The Obidi Correspondence Principle (OCP) and the Obidi Conjecture of the Theory of Entropicity (ToE)

The Obidi Correspondence Principle (OCP) and the Obidi Conjecture are key components of John Onimisi Obidi’s "Theory of Entropicity" (ToE), which redefines entropy as a fundamental, dynamic field governing time, causality, and motion. The OCP proposes a unified framework bridging information geometry, quantum processes, and gravity via an entropic field, going beyond standard classical-quantum correspondence.

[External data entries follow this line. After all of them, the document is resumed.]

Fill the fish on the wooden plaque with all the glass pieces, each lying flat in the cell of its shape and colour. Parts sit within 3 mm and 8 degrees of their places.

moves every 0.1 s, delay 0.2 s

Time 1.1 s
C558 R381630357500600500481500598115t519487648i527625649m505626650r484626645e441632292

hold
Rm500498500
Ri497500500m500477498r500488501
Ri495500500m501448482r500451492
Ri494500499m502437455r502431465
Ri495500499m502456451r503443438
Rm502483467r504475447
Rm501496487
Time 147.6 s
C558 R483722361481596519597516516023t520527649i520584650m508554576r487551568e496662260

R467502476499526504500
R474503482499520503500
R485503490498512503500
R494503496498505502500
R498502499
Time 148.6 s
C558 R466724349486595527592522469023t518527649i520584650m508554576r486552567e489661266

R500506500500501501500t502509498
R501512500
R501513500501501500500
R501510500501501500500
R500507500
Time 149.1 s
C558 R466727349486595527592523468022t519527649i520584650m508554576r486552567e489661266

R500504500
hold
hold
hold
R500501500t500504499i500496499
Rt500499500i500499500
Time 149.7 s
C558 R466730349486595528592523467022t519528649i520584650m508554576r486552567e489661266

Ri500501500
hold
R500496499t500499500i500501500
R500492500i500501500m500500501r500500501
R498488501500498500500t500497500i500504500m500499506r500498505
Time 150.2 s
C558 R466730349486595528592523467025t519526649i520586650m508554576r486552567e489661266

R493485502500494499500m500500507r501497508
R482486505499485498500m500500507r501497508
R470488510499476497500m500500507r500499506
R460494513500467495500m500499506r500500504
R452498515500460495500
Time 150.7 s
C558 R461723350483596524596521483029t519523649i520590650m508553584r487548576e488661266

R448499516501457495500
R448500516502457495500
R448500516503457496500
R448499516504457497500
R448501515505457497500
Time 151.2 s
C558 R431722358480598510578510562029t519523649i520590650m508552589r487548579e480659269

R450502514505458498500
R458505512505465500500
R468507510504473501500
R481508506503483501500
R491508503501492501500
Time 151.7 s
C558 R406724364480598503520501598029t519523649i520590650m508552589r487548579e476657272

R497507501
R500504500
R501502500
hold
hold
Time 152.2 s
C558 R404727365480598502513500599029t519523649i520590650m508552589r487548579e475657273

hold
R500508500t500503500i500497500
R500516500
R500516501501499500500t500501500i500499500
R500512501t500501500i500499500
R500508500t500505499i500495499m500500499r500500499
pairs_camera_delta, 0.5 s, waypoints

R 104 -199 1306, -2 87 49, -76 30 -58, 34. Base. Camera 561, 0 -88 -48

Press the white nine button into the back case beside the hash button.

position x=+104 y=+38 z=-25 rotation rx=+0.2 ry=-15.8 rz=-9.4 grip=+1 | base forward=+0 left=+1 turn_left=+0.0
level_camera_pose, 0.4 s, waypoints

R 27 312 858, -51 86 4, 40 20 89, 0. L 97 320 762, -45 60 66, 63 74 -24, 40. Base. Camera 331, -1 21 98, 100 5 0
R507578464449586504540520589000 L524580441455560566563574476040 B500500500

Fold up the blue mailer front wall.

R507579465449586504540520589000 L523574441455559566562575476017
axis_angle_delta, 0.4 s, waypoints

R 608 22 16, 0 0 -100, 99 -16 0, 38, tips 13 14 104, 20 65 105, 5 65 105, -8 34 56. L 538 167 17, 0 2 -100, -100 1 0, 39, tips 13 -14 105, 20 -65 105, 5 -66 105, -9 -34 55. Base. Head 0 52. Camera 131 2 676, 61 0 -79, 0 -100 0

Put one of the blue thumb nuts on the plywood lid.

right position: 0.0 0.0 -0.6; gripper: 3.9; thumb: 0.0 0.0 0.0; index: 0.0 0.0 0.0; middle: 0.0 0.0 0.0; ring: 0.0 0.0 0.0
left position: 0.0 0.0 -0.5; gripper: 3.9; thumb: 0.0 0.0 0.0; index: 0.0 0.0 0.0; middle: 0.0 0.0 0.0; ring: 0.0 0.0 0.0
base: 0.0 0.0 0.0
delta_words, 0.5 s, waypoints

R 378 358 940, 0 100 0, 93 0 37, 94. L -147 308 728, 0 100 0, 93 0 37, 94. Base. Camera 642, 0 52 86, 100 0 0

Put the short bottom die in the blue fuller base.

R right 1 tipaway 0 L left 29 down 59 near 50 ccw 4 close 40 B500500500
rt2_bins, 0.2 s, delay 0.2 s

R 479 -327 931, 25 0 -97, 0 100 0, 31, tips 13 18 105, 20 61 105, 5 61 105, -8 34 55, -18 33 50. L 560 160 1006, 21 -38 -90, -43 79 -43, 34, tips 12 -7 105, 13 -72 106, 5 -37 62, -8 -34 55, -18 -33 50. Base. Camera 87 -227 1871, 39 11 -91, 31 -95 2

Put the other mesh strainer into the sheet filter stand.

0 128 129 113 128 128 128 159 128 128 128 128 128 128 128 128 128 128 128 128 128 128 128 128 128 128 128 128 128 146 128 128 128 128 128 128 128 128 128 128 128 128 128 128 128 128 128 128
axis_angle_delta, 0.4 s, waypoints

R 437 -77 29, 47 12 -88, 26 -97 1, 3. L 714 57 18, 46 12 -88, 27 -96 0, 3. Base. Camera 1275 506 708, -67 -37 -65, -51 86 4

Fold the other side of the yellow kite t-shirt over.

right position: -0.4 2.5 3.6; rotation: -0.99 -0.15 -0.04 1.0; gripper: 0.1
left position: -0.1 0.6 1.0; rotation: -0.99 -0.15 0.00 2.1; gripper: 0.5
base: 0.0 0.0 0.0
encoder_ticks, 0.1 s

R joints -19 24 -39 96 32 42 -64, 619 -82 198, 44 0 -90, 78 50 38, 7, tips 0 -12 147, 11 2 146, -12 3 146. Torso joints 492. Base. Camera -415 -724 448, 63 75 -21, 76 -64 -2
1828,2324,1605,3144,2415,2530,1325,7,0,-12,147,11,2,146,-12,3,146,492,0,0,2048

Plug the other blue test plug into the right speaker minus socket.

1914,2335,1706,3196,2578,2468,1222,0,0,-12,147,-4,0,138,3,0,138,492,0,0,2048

The Obidi Correspondence Principle (OCP) & ToE

Fundamental Premise:

The Theory of Entropicity (ToE) posits that entropy is not just a statistical measure but the foundational physical field governing the universe.

The OCP/Action Principle:

The theory is centered on the "Obidi Action" (both Local and Spectral), which acts as a variational principle governing the evolution of this entropic field, similar to the principle of least action in classical mechanics.

Scope:

OCP attempts to unify gravity, time, quantum processes, and information geometry.

Beyond Holography:

ToE is presented as a framework that extends beyond standard holographic pseudo-entropy methods, providing a fully nonlinear, time-asymmetric unification.

The Obidi Conjecture

Core Claim:

The Conjecture asserts that the Master Entropic Equation derived from the Obidi Action describes the fundamental dynamics of all physical interactions, unifying disparate aspects of classical and quantum behavior under a single Entropic Field.

Goal:

To establish a consistent theoretical basis for irreversible dynamics and quantum mechanics, which the Theory of Entropicity (ToE) claims cannot be fully resolved with only holographic or standard quantum methods.